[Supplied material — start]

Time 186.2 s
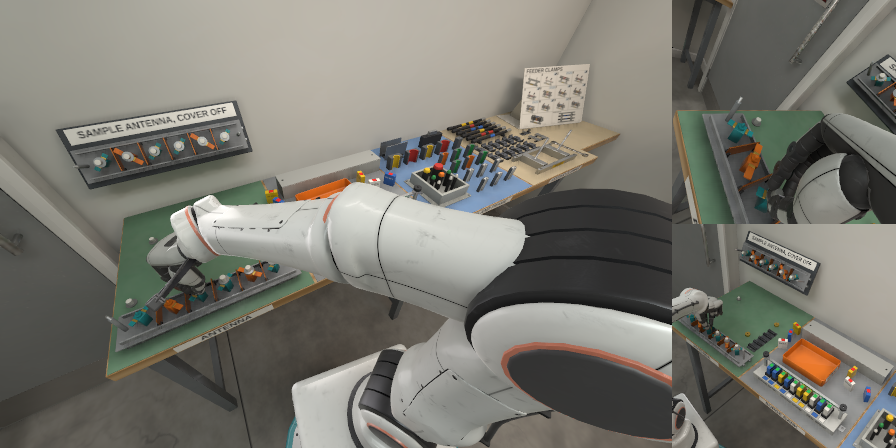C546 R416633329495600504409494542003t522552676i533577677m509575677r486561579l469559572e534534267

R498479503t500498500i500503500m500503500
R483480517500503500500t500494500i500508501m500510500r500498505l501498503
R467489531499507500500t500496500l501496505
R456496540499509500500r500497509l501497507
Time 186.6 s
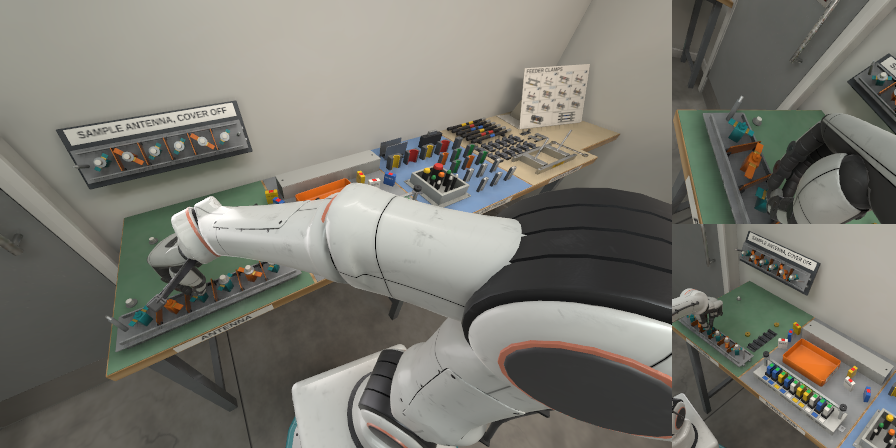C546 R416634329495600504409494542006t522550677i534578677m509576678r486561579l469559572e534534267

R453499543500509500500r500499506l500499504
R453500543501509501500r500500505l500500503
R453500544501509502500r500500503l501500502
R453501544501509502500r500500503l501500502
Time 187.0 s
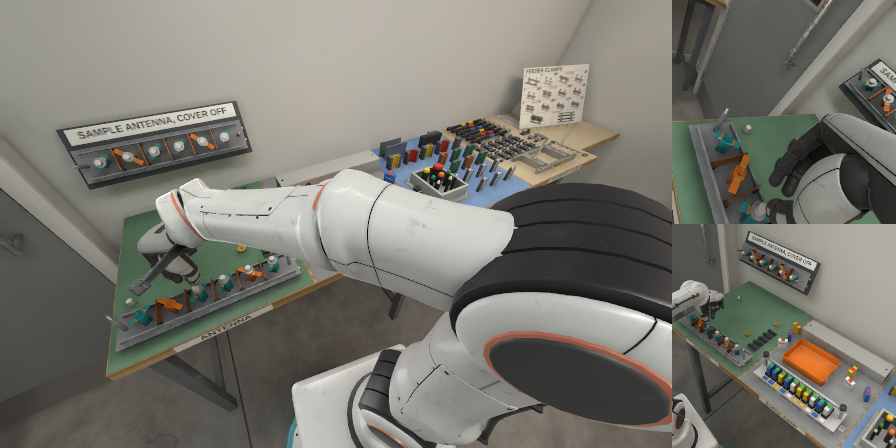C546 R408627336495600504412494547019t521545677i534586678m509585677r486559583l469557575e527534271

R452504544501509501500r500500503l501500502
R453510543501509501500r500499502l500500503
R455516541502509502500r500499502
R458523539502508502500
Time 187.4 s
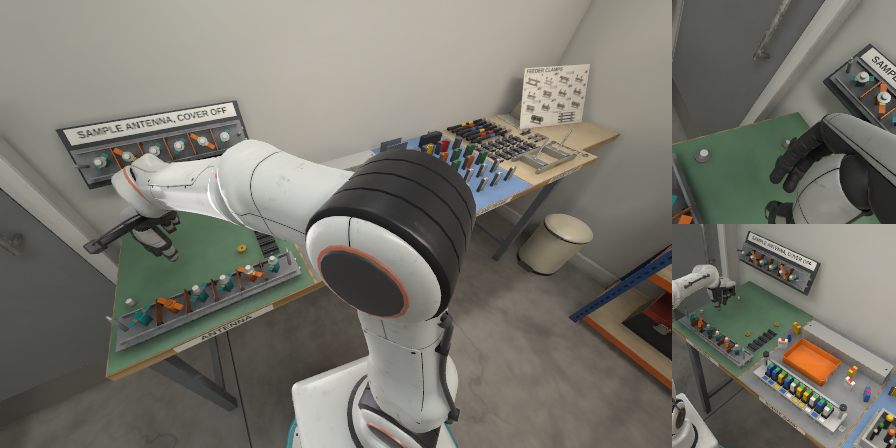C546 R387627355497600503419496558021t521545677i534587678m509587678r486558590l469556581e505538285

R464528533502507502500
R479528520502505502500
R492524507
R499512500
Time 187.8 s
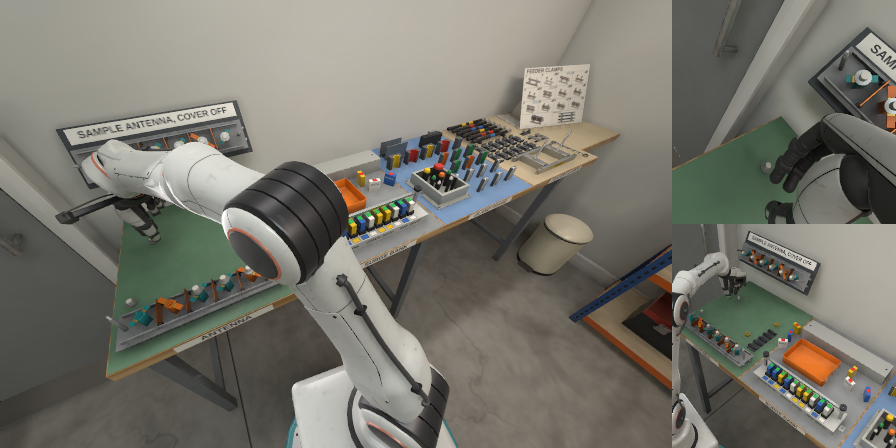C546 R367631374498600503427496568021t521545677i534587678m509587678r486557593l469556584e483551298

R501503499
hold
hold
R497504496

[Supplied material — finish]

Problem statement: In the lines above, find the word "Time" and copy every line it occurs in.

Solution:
Time 186.2 s
Time 186.6 s
Time 187.0 s
Time 187.4 s
Time 187.8 s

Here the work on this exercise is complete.